Automatically and deterministicly testing a function for associativity, commutativity etc

Question

Is it possible to construct a higher order function isAssociative that takes another function of two arguments and determines whether that function is associative?

Similar question but for other properties such as commutativity as well.

If this is impossible, is there any way of automating it in any language? If there is an Agda, Coq or Prolog solution I'm interested.

I can envision a brute force solution that checks every possible combination of arguments and never terminates.

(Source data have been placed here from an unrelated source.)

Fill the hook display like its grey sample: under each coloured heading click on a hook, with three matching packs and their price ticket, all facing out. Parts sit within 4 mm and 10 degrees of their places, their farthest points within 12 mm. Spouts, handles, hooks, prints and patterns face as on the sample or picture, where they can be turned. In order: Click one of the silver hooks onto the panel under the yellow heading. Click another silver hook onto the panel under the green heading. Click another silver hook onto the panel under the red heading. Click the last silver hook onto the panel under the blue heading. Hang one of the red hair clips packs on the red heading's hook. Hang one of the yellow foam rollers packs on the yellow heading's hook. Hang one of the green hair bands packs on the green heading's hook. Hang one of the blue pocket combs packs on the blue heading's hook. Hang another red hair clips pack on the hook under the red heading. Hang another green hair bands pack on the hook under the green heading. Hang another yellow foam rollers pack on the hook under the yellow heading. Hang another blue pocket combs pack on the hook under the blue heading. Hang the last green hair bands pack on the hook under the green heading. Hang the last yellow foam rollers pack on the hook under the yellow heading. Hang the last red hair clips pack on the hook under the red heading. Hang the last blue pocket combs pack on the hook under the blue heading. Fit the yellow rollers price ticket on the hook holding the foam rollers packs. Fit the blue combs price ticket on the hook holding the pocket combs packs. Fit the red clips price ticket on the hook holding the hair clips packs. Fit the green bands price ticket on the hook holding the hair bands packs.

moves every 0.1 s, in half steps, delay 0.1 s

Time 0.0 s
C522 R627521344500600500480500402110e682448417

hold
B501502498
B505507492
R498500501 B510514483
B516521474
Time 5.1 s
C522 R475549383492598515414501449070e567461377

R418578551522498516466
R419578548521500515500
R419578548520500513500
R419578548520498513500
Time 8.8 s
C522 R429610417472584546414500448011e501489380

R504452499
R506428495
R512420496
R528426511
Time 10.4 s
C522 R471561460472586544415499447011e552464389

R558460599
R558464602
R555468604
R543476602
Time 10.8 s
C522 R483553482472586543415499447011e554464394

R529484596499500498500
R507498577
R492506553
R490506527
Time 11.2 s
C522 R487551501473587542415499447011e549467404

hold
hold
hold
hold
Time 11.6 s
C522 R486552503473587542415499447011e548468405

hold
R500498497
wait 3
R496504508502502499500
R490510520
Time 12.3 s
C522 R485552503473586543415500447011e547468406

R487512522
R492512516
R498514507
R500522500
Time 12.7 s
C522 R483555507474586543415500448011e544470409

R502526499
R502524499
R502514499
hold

But "never terminates" is an undesirable property in this context.

Answer 1

I guess Haskell isn't very suited for such things. Usually you do totally opposite to check. You declare that your object have some properties and thus could be used in some special way (see Data.Foldable). Sometimes you might want to promote your system:

import Control.Parallel
import Data.Monoid

pmconcat :: Monoid a => [a] -> a
pmconcat [x] = x
pmconcat xs = pmconcat (pairs xs) where
    pairs [] = []
    pairs [x] = [x]
    pairs (x0 : x1 : xs') = y `par` (y : ys) where
        y = x0 `mappend` x1
        ys = pairs xs'

data SomeType

associativeSlowFold = undefined :: SomeType -> SomeType -> SomeType

data SlowFold = SlowFoldId
              | SlowFold { getSlowFold :: SomeType }

instance Monoid SlowFold where
    mempty = SlowFoldId
    SlowFoldId `mappend` x = x
    x `mappend` SlowFoldId = x
    x0 `mappend` x1 = SlowFold y where
        y = (getSlowFold x0) `associativeSlowFold` (getSlowFold x1)
    mconcat = pmconcat

If you really want proof systems you might want to look also at those proof assistants you mentioned. Prolog - is logical language and I don't think that it also very suitable for that. But it might be used to write some simple assistant. I.e. to apply associativity rule and see that at lower levels it's impossible to derive equality.

Answer 2

The first solution which comes to my mind is using QuickCheck.

quickCheck $ \(x, y, z) -> f x (f y z) == f (f x y) z
quickCheck $ \(x, y) -> f x y == f y x

where f is a function we're testing. It won't prove neither associativity nor commutativity; it's simply the simplest way to write a brute force solution you've been thinking about. QuickCheck's advantage is it's ability to choose tests' parameteres which will hopefully be corner cases for tested code.

An isAssociative you're asking for could be defined as

isAssociative
  :: (Arbitrary t, Show t, Eq t) => (t -> t -> t) -> IO ()
isAssociative f = quickCheck $ \(x, y, z) -> f x (f y z) == f (f x y) z

It's in IO as QuickCheck chooses test cases by random.